Natal na Mina
Guardo na memória lembranças de um tempo não muito distante.
Subir o Cauê.
Catar musgos.
Escolher a orquídea mais bela.
Recolher a pedra de esmeril brilhante.
Na subida, nossas mães em companhia de meninos e meninas carregavam dezenas de balaios montanha acima.
Subida difícil!
A cidade ficava cada vez mais distante.
Mato molhado.
Cheiro forte de enxurrada.
Montanha lavada pela chuva que caiu durante a madrugada.
Vento frio de cortar os ossos.
Após o dia inteiro na montanha.
Voltávamos para as nossas casas cansados.
Valia todo aquele sacrifício.
Na manha seguinte.
Socar a pedra.
Penerar o pó da pedra.
Fazer grude.
Providenciar um saco de linhagem.
Colar o pó.
Construir a lapinha.
Buscar a areia na chácara do Zé Sergio.
Colorir com a anil.
Deixar secar.
Recolher o barro no caminho do Pontal.
Fazer a massa.
Amassar.
Reconstruir a vaquinha e os carneirinhos que foram quebrados no Natal passado.
Tudo pronto.
Armar o presépio.
Aguardar a noite em que Deus menino resolveu habitar entre os homens.
Nos dias que antecedia o natal, o Papai Noel da mineradora, percorria as ruas do Explosivo, do Acampamento de Capim do Campestre, do Berra Lobo e Conceição, em um carro aberto, ao som da bandinha do tio, Maestro José Dorotéia Reis e outros músicos da Mina.
Todos o conhecia como Zé Nova Era, contagiava a todos com sua irreverência.
No trajeto, balas e balões eram atirados por todos os lados para a alegria das crianças.
Enquanto isso, dezenas de funcionários distribuíam cestas de natal da Columbia, repleta de nozes, castanhas e bombons, vinhos e biscoitos Maria.
Recebíamos também tecido para o uniforme do Grupo Escola Emilio Pereira de Magalhães.
Cadernos, régua, lápis e borrachas eram ofertados.
Brinquedos somente para os filhos dos doutores e alguns chefes da alta.
Sei não!
Nosso Pai recebia a gratificação ou horas como era chamado o pagamento do final de ano.

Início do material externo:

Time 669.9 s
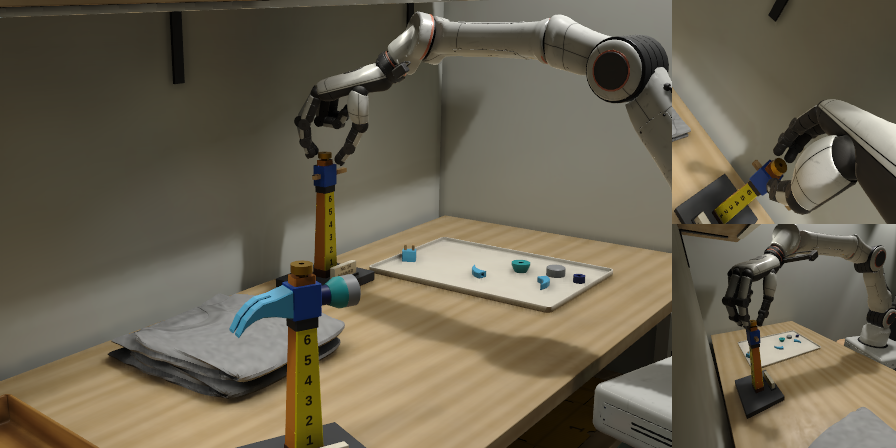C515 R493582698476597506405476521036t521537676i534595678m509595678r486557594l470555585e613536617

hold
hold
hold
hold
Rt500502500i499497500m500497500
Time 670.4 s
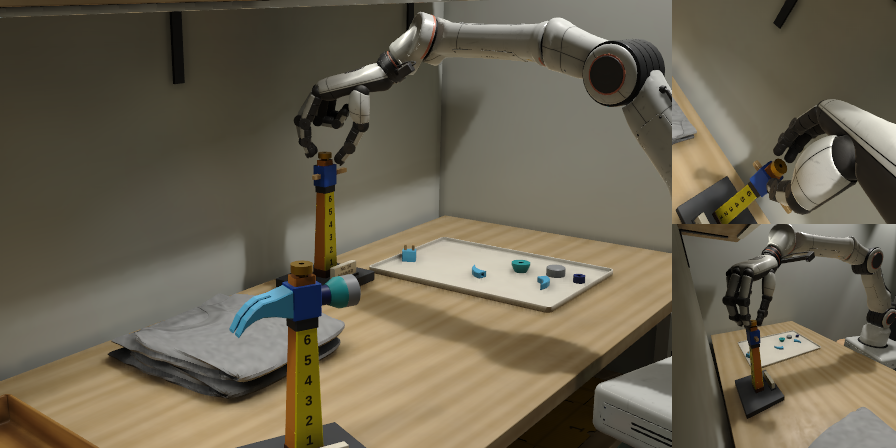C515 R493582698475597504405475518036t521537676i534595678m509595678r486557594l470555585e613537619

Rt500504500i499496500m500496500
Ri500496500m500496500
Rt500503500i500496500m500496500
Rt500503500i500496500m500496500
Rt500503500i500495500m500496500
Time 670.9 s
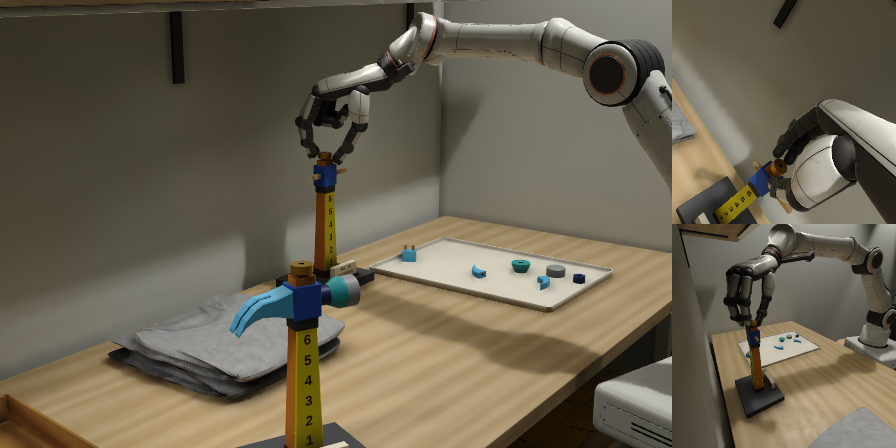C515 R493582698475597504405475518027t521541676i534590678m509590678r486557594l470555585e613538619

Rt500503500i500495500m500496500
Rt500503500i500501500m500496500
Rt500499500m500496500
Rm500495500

Estava garantido a compra do pernil no armazém do Bento, pertinho do ponto dos aflitos ao lado da boca da mina.
Não havia ponto suficiente para fazer as compras no armazém da mineradora.
O mesmo foi gasto no inicio do mês.
Galinhas, patos, ovos e doces, vinh no caminhão de Sr Teixeira comerciante da cidade de Santa Maria.

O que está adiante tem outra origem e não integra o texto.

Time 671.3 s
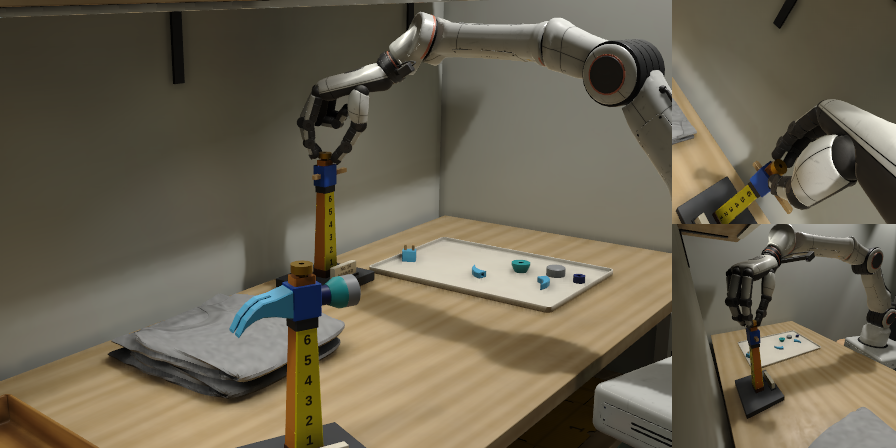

Tudo era detalhadamente preparado.
Eis que a noite esperada chegava.
Descia a Rua Santana gente de varias localidades.
Vindas do acampamento de Capim, Santana, Explosivo, Campestre, Berra Lobo, todos com um só objetivo.
A missa do Galo.
Meu Deus quanto encanto.
Aguardávamos o cântico do Glória, entoado pelo coral da matriz sob a regência de Só Ninico Amâncio.
Orgulhosamente percebíamos a voz da nossa mãe no meio de muitas vozes.
Meia noite!
A imagem do Deus menino era trasladada do altar principal para o presépio.
Ecoava em todo interir do templo a bela cançâo, Noite Feliz.
Na torre direita da Igreja, o sino Elias solenemente anunciava o Natal.
O incenso vindo turíbulo, exalava por todos os cantos.
Momento de pura beleza e emoção.
Na manha do dia seguinte, a visita a casa da Vó, lá na Rua de Baixo.
No canto da sala de visitas ao lado do presépio, um galho de cedro contendo lembrancinhas para cada neto.
À tarde.
O show de Natal na sedinha do Valério Campestre.
O sorteio de brinquedos.
Uma gigantesca arvore de Natal girando no canto do salão.
Aquilo nos fascinava.
Tempos de vidas difíceis.
Mas um tempo de paz e de muitas esperanças.
Assim era o Natal dos Mineiros de Itabira.
Assim era o Natal dos meninos e meninas da Mina.